То, что мы понимаем под определением „стилистически советский“, сейчас — скорее синоним слова „сорокинский“ — в том смысле, что — тот, который знаком широкой публике уже не столько по подлиннику — Бабаевскому, Чаковскому и Шевцову, сколько по сорокинской „Норме“ и „Первому субботнику“: старательно составленная, исполненная мажорного пафоса агитка с претензией на психологизм, очень наивный, чаще всего патриотической или производственной тематики: картонные персонажи, ходульная интрига, облеченная в неправдоподобные монологи и диалоги идеология.
Да, по некоторым признакам прохановские тексты совпадают с советским каноном — и, в принципе, укладываются в него, но по сути у них другой генезис. Прохановский „советский“ стиль, если к нему приглядеться, окажется не продуктом мутировавшего „советского“, а синтезом из совсем других литературных практик, несколько подогнанных под советский норматив.
Однажды я спросил его, как он искал свой стиль. „Я изживал из себя чужие стили. Это была пора, когда были два поветрия, две заразы: сначала тотальная хэмингуэевская, а потом вслед за ней пришла платоновская. И все писатели, молодые особенно, писали: „Да“, — сказал старик; „Нет“, — сказал старик; „Да“, — сказал Сэм; „Нет“, — сказал Сэм“. Так же и журналисты, и во всех кабинетах висел портрет с бородой. А потом пришло таинственное платоновское косноязычье, которому тоже стали все подражать. У меня был знакомый, старше меня, писатель Радик Погодин, ленинградский писатель, он был подмят Платоновым. И, естественно, я, как молодой человек, нес две эти проказы. Я прекрасно понимал, что это заразы, и изживал их из себя, выдавливал — сначала Чеховым и Буниным. Потом, когда ко мне, очень рано, попал Набоков, я поддался и прельстился — и, излечиваясь от Хэмингуэя и Платонова, заразился Набоковым».

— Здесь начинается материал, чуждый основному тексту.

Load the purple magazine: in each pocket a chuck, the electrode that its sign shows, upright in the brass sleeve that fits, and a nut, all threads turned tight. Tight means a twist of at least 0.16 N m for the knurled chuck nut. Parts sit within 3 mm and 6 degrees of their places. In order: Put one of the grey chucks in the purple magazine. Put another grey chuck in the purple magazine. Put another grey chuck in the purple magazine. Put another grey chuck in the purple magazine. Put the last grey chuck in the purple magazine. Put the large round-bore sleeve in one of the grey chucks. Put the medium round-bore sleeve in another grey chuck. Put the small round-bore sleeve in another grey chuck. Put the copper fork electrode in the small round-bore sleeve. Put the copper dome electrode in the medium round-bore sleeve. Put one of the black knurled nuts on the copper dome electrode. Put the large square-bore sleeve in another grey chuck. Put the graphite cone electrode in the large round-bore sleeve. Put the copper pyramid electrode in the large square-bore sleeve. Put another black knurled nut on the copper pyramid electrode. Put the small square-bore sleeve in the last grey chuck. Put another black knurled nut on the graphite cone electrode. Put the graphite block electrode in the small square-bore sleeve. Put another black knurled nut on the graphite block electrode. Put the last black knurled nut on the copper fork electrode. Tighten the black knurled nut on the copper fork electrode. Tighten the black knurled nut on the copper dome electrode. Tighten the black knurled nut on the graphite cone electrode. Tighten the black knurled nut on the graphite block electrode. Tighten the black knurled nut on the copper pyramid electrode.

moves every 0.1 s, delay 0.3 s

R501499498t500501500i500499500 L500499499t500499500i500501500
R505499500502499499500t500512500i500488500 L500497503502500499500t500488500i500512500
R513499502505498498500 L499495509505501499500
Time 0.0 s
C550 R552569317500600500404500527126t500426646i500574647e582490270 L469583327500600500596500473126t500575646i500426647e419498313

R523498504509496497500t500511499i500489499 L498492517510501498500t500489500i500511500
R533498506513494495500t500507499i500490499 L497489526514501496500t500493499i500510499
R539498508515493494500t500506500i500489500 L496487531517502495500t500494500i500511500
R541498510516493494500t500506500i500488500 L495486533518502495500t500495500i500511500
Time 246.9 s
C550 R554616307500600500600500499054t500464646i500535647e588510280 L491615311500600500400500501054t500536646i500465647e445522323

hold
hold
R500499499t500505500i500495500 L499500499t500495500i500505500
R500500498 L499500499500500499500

«С Набоковым я расправился еще более жестоко, чем с Платоновым, — фольклором. Это была пора, когда я страстно увлекался фольклором: собирал песни, изучал тексты, старые тексты — Даниил Заточник, „Слово о полку“, „Задонщина“. И вот эта вся мистика, не только языка, а мистика пластики, прялки, игрушки, вся эта стихия, где метафора создавалась через энергию, через экспрессию поведения художественного, — это меня излечило от Набокова. Мне кажется, вкус к метафорам родился из борьбы Набокова с русскими народными песнями, хлыстовскими стихами».
Как видим, сам он вовсе не чувствует себя «советским» в стилистическом отношении. Основные образы — деревья, хлеба, красные птицы — Проханов берет не из монументальной советской пропаганды, а напрямую импортирует из фольклора.
Таким образом, его «советские» романы были, до известной степени, авангардными произведениями, с набоковскими метафорами, с фольклорной системой образов, насыщенными лефовским техницизмом. С официозом своего времени Проханов соотносился, как «лефовцы» — с большевиками 20-х годов. Для 70–80-х инакомыслие слева — нехарактерная культурная коллизия, однако в случае с Прохановым она была реализована. Для нормативной советской литературы Проханов был то же, что Куба, Вьетнам и Никарагуа для СССР: ходячее — пускай и невысказанное — обвинение в ревизионизме.
Безусловно, прохановские «яркость» и «энергетика» связаны с некоторыми стилистическими издержками в сфере «художественности», его можно упрекнуть в однообразии композиции, недоработанности некоторых образов, избыточности, повторах, немотивированном повышении тона до патетичного, злоупотреблении экзотизмами, неестественных или по сути состоящих из обмена монологами диалогах. Но это — издержки генезиса: журналистики, а не идеологии. «Советскими» кажутся прежде всего журналистские куски — быстро писанные, сделанные в среднестатистическом формате и стилистике периодики того времени, и, да, у Проханова, в очерке, правда, не в романе, можно найти и пассаж про «закваску», которую «получит сегодня ученик средней школы» и от которой «зависит его дальнейшая способность получать образование».